Abstract:
A pump assembly (10) is disclosed which incorporates a double acting power end (12) to operate opposed single or double acting pumps (84, 102). First and second crossheads (30, 64) are reciprocated along the pumping axis (38) by rotation of the crankshaft (20) within the power end (12). A single acting pump is connected to each of the crossheads so that the pumping stroke of the pumps occur in opposite directions as the crossheads are reciprocated. This provides a constant loading of the power end in compression to most efficiently use the power end while realizing the advantages of using single acting pumps. The crossheads are guided for motion along the pumping axis by adjustable cradles (40, 46, 70, 72) which are initially secured to the frame of the pump assembly for limited motion and the crossheads reciprocated through their range of motion to align the cradles with the crossheads and subsequently rigidly secure the frame in the aligned positions as by fastening assemblies (52).

Description:
TECHNICAL FIELD 
     This invention relates to the pumping of material, for example coal slurry, by the use of a double ended reciprocating drive mechanism coupled at each end to a single acting pump. 
     BACKGROUND OF THE INVENTION 
     There are frequent applications for use of pumps to transport fluids or mixtures of fluids and solids. One such application is coal slurry transport. Because of the difficulty of pumping large quantities of fluid or fluid and solid mixtures, special pumps have been designed which are capable of surviving the high stresses of such pumping. One such pump design is disclosed in U.S. Pat. No. 3,779,088 to Miller, issued on Dec. 18, 1973. 

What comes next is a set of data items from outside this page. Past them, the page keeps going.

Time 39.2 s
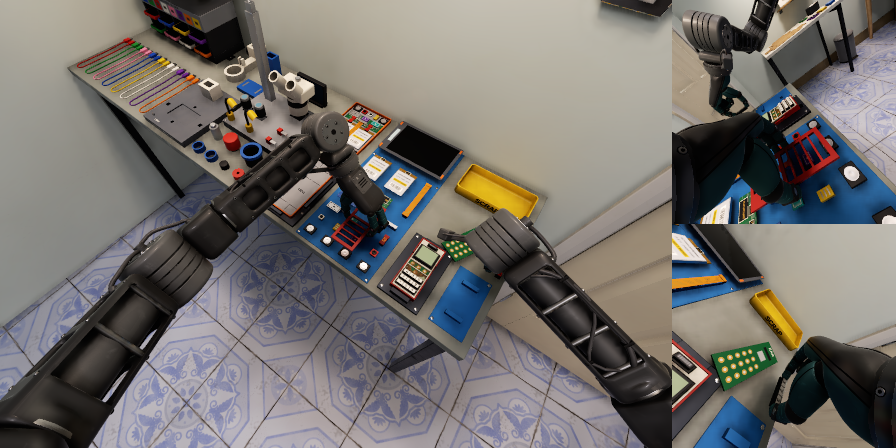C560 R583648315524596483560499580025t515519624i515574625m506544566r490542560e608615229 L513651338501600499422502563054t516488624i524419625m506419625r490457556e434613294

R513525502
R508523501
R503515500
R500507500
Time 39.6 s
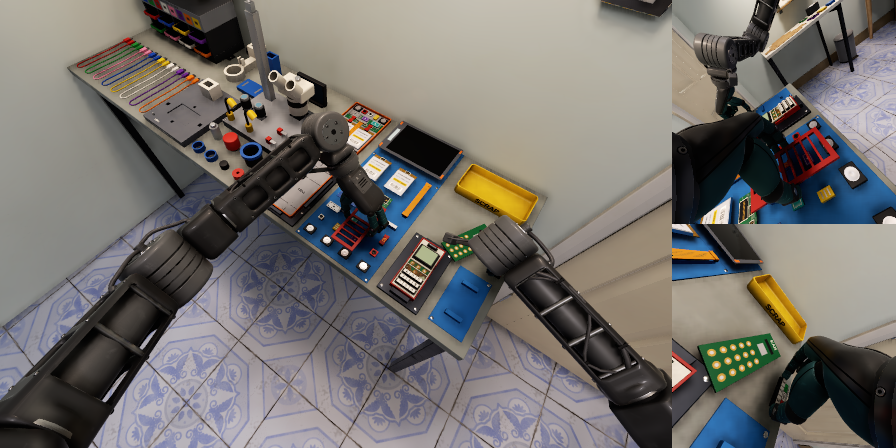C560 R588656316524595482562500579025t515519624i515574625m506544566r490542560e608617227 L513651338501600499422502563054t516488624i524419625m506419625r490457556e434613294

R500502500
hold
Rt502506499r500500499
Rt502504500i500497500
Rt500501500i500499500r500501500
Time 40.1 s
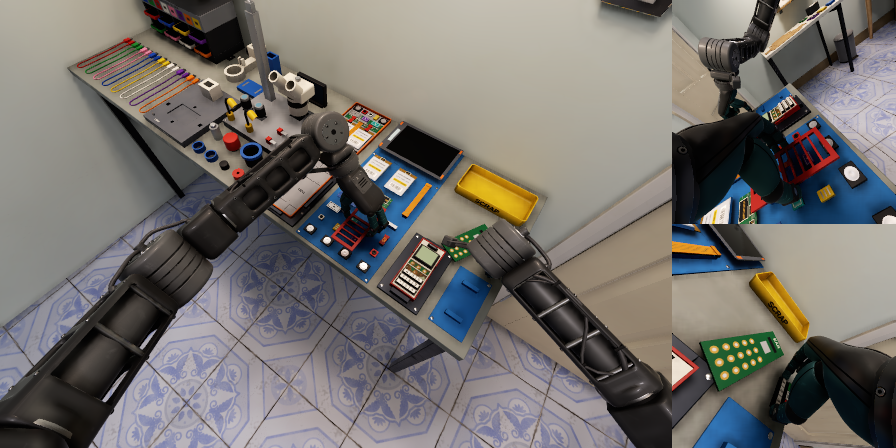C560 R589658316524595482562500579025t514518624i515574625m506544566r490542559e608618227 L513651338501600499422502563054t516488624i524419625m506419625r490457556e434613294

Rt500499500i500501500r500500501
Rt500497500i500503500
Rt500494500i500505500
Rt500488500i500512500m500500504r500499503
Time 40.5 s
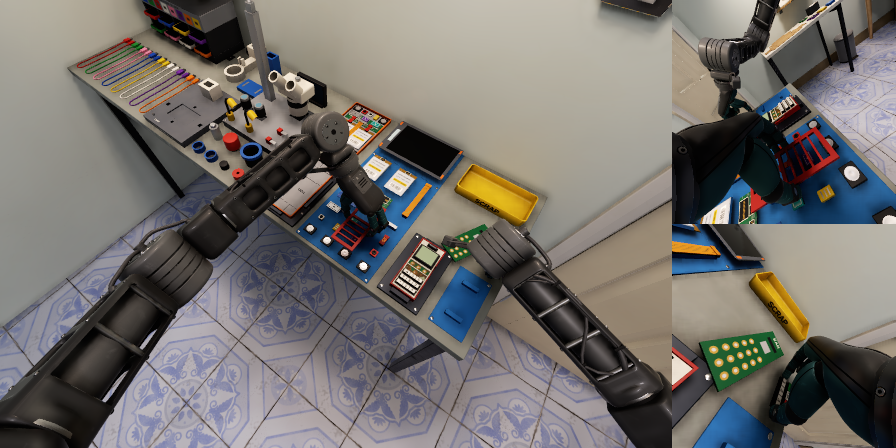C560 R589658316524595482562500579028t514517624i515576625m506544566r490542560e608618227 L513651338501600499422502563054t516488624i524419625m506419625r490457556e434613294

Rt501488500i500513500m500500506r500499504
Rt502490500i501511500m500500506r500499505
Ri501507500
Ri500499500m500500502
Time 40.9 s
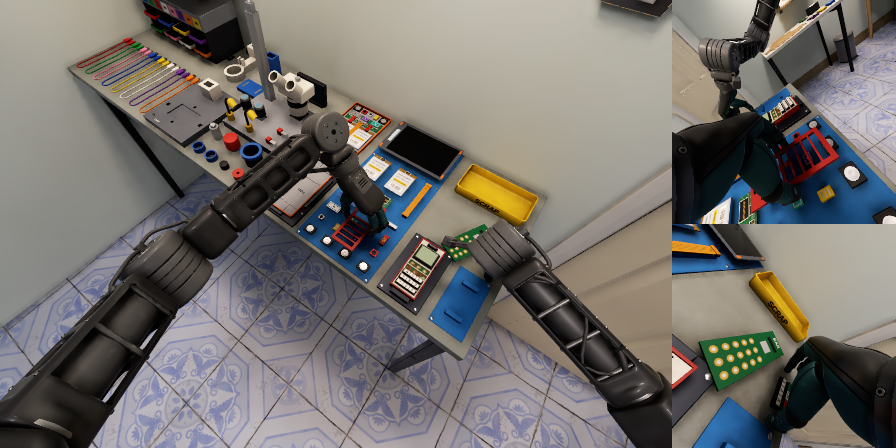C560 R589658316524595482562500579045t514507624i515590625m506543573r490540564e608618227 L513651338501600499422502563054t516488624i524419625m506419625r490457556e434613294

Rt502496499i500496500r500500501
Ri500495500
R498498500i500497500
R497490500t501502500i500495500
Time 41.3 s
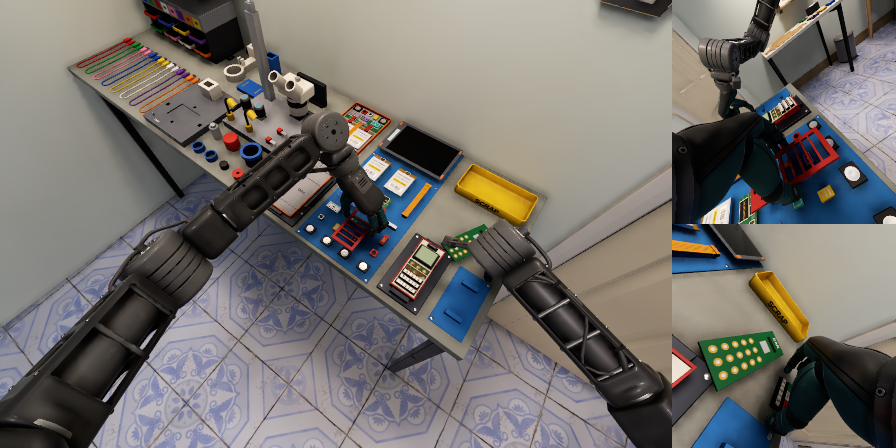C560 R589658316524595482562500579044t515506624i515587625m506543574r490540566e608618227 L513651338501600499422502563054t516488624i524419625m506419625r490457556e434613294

     In designing such a pump, a number of factors are critical. First, the initial cost of the pump must be considered. The physical size of the pump is critical, particularly when the pump is to be used in a confined space. The cost of maintenance is also of great concern and is balanced against the initial cost. Also, the nature of the material being pumped can create great pulsation forces within the pump which can lead to damage unless efforts are made to reduce this pulsation action. While previous pump designs have attempted to optimize all of these features, a need still exists for the development of an improved pump design which better meets all of these design requirements. 

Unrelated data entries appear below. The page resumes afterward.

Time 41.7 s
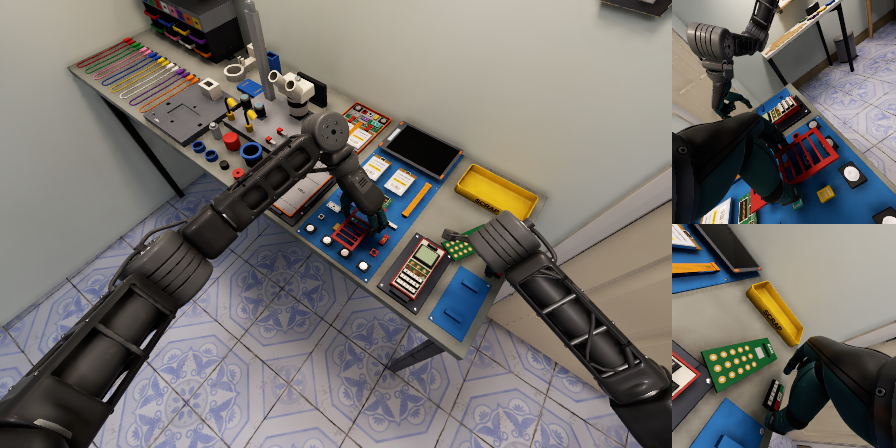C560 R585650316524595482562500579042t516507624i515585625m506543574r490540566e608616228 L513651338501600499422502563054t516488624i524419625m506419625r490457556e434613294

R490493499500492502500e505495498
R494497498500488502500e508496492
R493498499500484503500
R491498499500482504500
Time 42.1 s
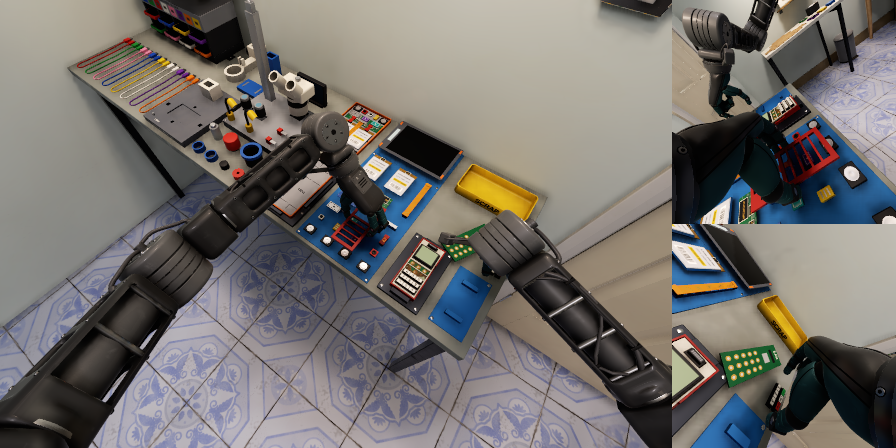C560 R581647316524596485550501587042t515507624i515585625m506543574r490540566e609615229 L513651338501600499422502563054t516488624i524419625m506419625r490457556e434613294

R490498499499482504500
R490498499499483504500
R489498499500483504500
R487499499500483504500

     SUMMARY OF THE INVENTION 
     In accordance with one aspect of the present invention, a pump assembly is provided. The assembly includes a frame and a crankshaft mounted for rotation in the frame about a drive axis, the crankshaft having a throw. A connecting rod is mounted on the crankshaft throw at one end thereof and a first crosshead is pivotally mounted on the connecting rod at the other end thereof. The frame mounts first crosshead guides for confining motion of the first crosshead along a first pumping direction as the crankshaft is rotated. A second crosshead is positioned on the side of the drive axis opposite the first crosshead and is guided by second crosshead guides in the frame for motion along the first pumping direction. Transfer structure connects the first and second crossheads for joint motion. A first single acting pump is operably connected to the first crosshead and a second single acting pump is operably connected to the second crosshead. The pumping strokes of the pumps are staggered to provide a continuous load on the crankshaft as it rotates. 

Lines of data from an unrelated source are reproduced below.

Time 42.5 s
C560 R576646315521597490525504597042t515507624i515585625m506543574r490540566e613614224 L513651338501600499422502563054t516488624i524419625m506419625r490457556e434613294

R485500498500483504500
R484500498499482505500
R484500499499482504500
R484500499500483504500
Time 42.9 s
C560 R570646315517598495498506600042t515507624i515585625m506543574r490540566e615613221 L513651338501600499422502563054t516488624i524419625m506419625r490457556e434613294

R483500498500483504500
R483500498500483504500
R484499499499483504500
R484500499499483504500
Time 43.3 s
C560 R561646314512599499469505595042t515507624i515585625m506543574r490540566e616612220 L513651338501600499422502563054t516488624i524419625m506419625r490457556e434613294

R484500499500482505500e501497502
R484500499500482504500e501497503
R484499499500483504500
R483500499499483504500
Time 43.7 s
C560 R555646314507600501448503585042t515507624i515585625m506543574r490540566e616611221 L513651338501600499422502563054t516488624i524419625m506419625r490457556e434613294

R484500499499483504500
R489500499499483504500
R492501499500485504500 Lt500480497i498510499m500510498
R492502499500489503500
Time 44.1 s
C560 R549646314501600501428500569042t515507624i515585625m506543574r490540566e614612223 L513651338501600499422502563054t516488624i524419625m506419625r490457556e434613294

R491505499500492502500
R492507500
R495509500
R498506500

     In accordance with another aspect of the present invention, a crosshead guide assembly is provided for use in guiding a crosshead in a pump assembly along a axis of reciprocation as the crosshead is reciprocated by a power unit. The crosshead has opposed cylindrical bearing surfaces. The crosshead guide assembly includes first and second crosshead cradles mounted on the frame of the pump assembly on opposite sides of the axis of reciprocation for supporting the bearing surfaces of the crosshead as it reciprocates. Structure is provided for initially permitting limited movement of the cradles relative to the frame to align the cradles with the crosshead by reciprocating the crosshead through its range of motion and subsequently securing the cradles rigidly to the frames in the aligned position. 
    
    
     BRIEF DESCRIPTION OF THE DRAWINGS 
     A more complete understanding of the invention may be had by reference to the following Detailed Description when taken in conjunction with the accompanying Drawings, wherein: 
     FIG. 1 illustrates a cross-sectional view of a pump assembly forming a first embodiment of the present invention; 
     FIG. 2 is a cutaway view of the pump assembly illustrating a crosshead and the alignable crosshead cradles; and 
     FIG. 3 is an illustrative view of one technique for securing a cradle to the pump frame. 
    
    
     DETAILED DESCRIPTION 
     Referring now to the Drawings, wherein like reference characters designate like or corresponding parts throughout the several views, FIG. 1 illustrates a cross-sectional view of a pump assembly 10 forming a first embodiment of the present invention. The pump assembly 10 includes a power end 12 which drives a first pumping end 14 on one side of power end 12 and a second pumping end 16 on the opposite side of power end 12 to pump fluids which can include a high solids content. One specific application of pump assembly 10 is the pumping of coal slurry. As will be described in greater detail hereinafter, the pump assembly 10 has significant advantages in using dual single acting pumps whose power strokes are staggered such that a continuous load is exerted by the power end 12 to maximize the efficiency of power input while utilizing the significant advantages of single acting pumps. 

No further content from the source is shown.